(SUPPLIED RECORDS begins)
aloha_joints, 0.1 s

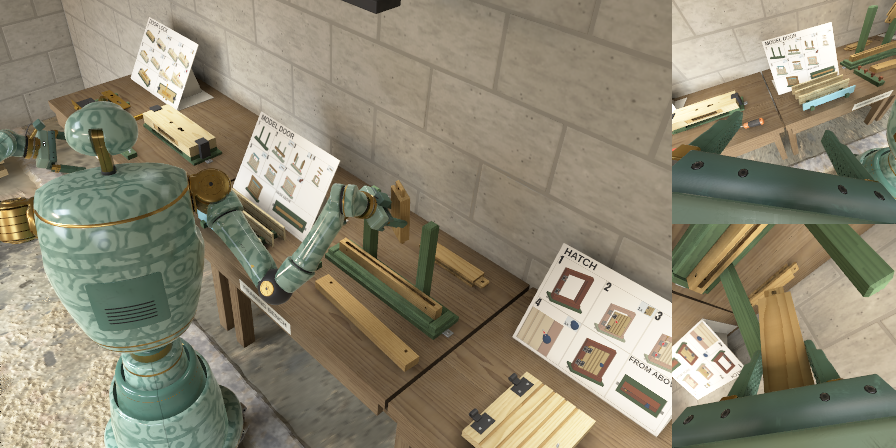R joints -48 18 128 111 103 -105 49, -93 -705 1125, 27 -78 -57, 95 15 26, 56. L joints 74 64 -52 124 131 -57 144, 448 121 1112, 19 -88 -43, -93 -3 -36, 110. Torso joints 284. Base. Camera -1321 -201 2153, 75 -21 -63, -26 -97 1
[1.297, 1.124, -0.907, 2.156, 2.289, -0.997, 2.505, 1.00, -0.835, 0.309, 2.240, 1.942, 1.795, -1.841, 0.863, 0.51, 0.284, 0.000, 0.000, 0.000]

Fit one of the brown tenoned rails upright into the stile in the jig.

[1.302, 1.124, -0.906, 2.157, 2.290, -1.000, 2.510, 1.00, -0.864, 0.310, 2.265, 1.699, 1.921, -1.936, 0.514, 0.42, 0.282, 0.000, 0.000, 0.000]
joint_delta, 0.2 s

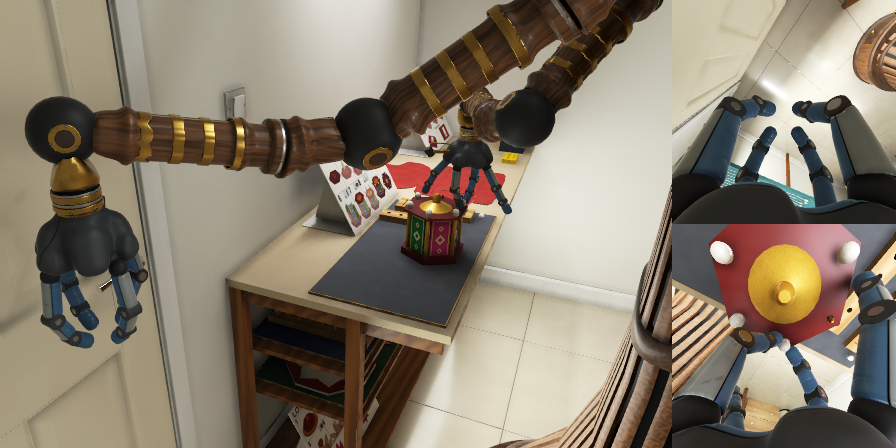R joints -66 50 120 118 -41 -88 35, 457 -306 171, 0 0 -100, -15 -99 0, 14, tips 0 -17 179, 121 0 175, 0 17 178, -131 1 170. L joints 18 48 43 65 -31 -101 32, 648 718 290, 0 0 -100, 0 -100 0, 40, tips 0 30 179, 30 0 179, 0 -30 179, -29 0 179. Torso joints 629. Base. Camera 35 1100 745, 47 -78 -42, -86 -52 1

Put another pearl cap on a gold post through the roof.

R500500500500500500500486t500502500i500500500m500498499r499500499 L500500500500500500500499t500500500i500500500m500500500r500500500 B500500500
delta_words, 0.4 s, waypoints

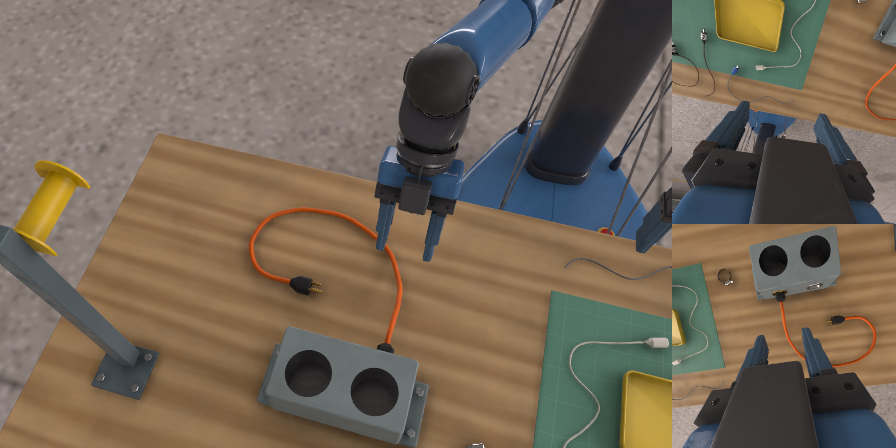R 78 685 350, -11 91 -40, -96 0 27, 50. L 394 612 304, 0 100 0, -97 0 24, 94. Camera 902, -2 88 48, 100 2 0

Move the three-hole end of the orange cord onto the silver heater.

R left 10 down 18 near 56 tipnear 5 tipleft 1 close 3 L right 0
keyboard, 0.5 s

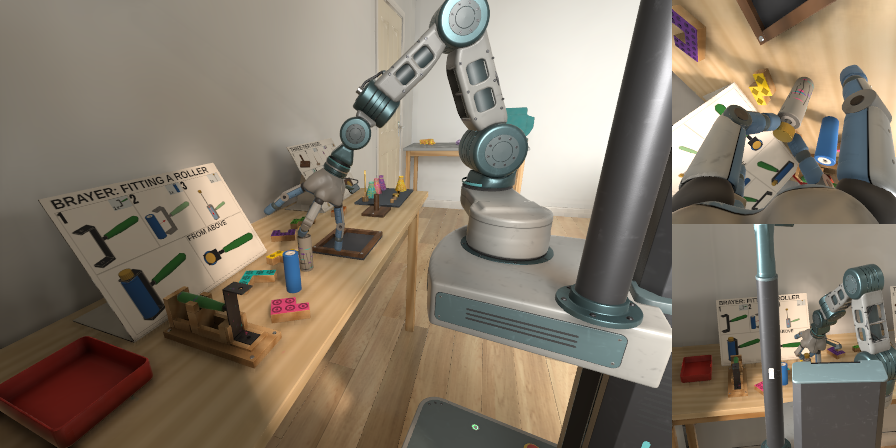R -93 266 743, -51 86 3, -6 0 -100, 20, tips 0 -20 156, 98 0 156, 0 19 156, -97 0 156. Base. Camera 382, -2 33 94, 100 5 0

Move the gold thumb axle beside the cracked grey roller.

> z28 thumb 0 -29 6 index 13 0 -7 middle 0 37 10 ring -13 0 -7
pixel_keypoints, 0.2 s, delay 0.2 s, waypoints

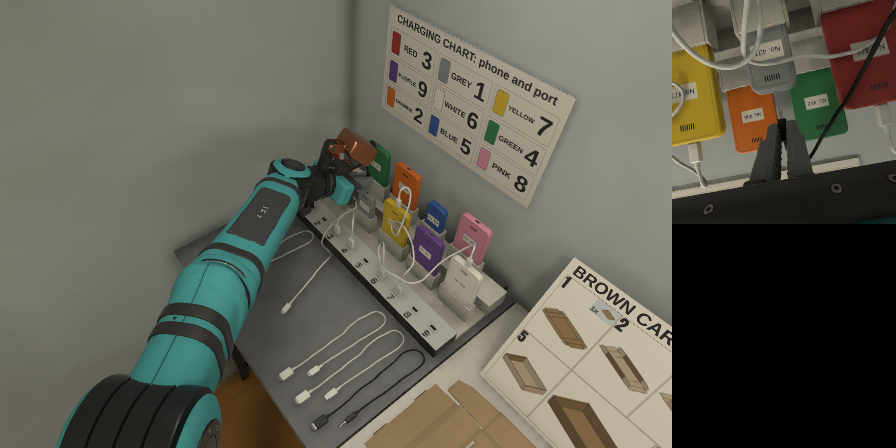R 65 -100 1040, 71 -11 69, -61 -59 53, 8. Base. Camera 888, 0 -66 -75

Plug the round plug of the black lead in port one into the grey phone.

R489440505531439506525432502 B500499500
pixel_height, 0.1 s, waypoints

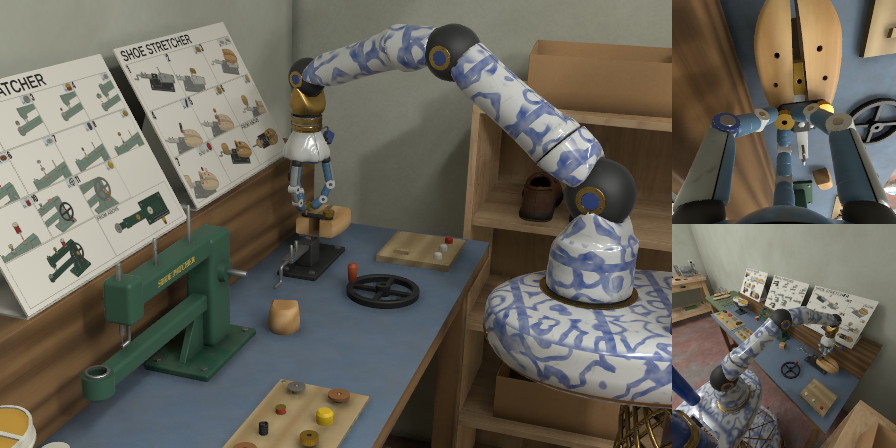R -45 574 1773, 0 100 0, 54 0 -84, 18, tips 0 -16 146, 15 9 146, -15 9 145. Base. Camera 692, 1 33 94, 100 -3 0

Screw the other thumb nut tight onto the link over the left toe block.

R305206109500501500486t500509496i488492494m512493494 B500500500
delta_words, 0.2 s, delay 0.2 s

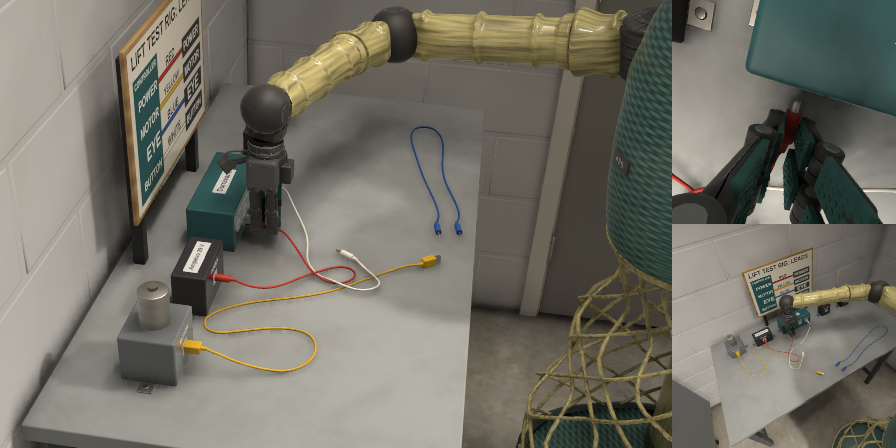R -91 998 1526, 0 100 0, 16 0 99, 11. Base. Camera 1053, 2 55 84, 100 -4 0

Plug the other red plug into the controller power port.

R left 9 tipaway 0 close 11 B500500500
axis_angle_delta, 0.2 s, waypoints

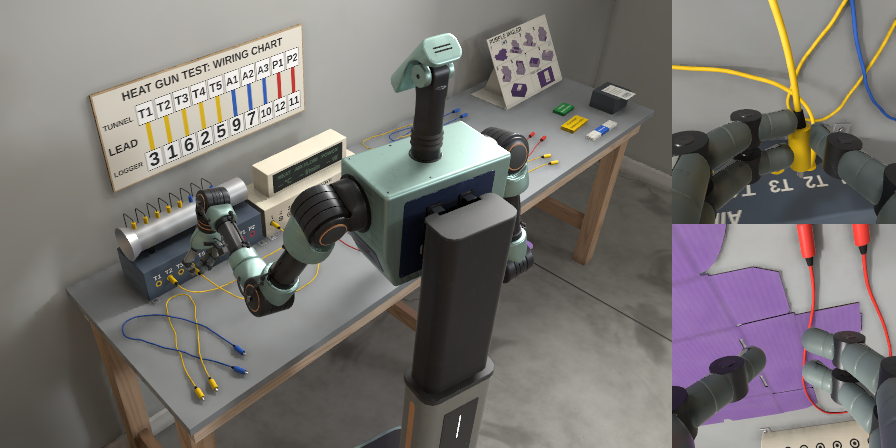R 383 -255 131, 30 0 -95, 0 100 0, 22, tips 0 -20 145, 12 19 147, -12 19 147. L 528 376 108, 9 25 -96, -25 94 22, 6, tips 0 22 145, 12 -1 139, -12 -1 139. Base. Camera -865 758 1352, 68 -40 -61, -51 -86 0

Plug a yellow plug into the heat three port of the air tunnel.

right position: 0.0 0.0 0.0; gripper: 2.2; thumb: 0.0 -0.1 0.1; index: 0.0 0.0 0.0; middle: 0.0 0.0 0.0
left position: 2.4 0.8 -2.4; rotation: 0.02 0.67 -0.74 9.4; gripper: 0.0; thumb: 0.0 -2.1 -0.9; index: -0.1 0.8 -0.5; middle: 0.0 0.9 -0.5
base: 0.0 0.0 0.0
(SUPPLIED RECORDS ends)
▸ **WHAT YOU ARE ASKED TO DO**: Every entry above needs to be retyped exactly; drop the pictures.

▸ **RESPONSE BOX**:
aloha_joints, 0.1 s

R joints -48 18 128 111 103 -105 49, -93 -705 1125, 27 -78 -57, 95 15 26, 56. L joints 74 64 -52 124 131 -57 144, 448 121 1112, 19 -88 -43, -93 -3 -36, 110. Torso joints 284. Base. Camera -1321 -201 2153, 75 -21 -63, -26 -97 1
[1.297, 1.124, -0.907, 2.156, 2.289, -0.997, 2.505, 1.00, -0.835, 0.309, 2.240, 1.942, 1.795, -1.841, 0.863, 0.51, 0.284, 0.000, 0.000, 0.000]

Fit one of the brown tenoned rails upright into the stile in the jig.

[1.302, 1.124, -0.906, 2.157, 2.290, -1.000, 2.510, 1.00, -0.864, 0.310, 2.265, 1.699, 1.921, -1.936, 0.514, 0.42, 0.282, 0.000, 0.000, 0.000]
joint_delta, 0.2 s

R joints -66 50 120 118 -41 -88 35, 457 -306 171, 0 0 -100, -15 -99 0, 14, tips 0 -17 179, 121 0 175, 0 17 178, -131 1 170. L joints 18 48 43 65 -31 -101 32, 648 718 290, 0 0 -100, 0 -100 0, 40, tips 0 30 179, 30 0 179, 0 -30 179, -29 0 179. Torso joints 629. Base. Camera 35 1100 745, 47 -78 -42, -86 -52 1

Put another pearl cap on a gold post through the roof.

R500500500500500500500486t500502500i500500500m500498499r499500499 L500500500500500500500499t500500500i500500500m500500500r500500500 B500500500
delta_words, 0.4 s, waypoints

R 78 685 350, -11 91 -40, -96 0 27, 50. L 394 612 304, 0 100 0, -97 0 24, 94. Camera 902, -2 88 48, 100 2 0

Move the three-hole end of the orange cord onto the silver heater.

R left 10 down 18 near 56 tipnear 5 tipleft 1 close 3 L right 0
keyboard, 0.5 s

R -93 266 743, -51 86 3, -6 0 -100, 20, tips 0 -20 156, 98 0 156, 0 19 156, -97 0 156. Base. Camera 382, -2 33 94, 100 5 0

Move the gold thumb axle beside the cracked grey roller.

> z28 thumb 0 -29 6 index 13 0 -7 middle 0 37 10 ring -13 0 -7
pixel_keypoints, 0.2 s, delay 0.2 s, waypoints

R 65 -100 1040, 71 -11 69, -61 -59 53, 8. Base. Camera 888, 0 -66 -75

Plug the round plug of the black lead in port one into the grey phone.

R489440505531439506525432502 B500499500
pixel_height, 0.1 s, waypoints

R -45 574 1773, 0 100 0, 54 0 -84, 18, tips 0 -16 146, 15 9 146, -15 9 145. Base. Camera 692, 1 33 94, 100 -3 0

Screw the other thumb nut tight onto the link over the left toe block.

R305206109500501500486t500509496i488492494m512493494 B500500500
delta_words, 0.2 s, delay 0.2 s

R -91 998 1526, 0 100 0, 16 0 99, 11. Base. Camera 1053, 2 55 84, 100 -4 0

Plug the other red plug into the controller power port.

R left 9 tipaway 0 close 11 B500500500
axis_angle_delta, 0.2 s, waypoints

R 383 -255 131, 30 0 -95, 0 100 0, 22, tips 0 -20 145, 12 19 147, -12 19 147. L 528 376 108, 9 25 -96, -25 94 22, 6, tips 0 22 145, 12 -1 139, -12 -1 139. Base. Camera -865 758 1352, 68 -40 -61, -51 -86 0

Plug a yellow plug into the heat three port of the air tunnel.

right position: 0.0 0.0 0.0; gripper: 2.2; thumb: 0.0 -0.1 0.1; index: 0.0 0.0 0.0; middle: 0.0 0.0 0.0
left position: 2.4 0.8 -2.4; rotation: 0.02 0.67 -0.74 9.4; gripper: 0.0; thumb: 0.0 -2.1 -0.9; index: -0.1 0.8 -0.5; middle: 0.0 0.9 -0.5
base: 0.0 0.0 0.0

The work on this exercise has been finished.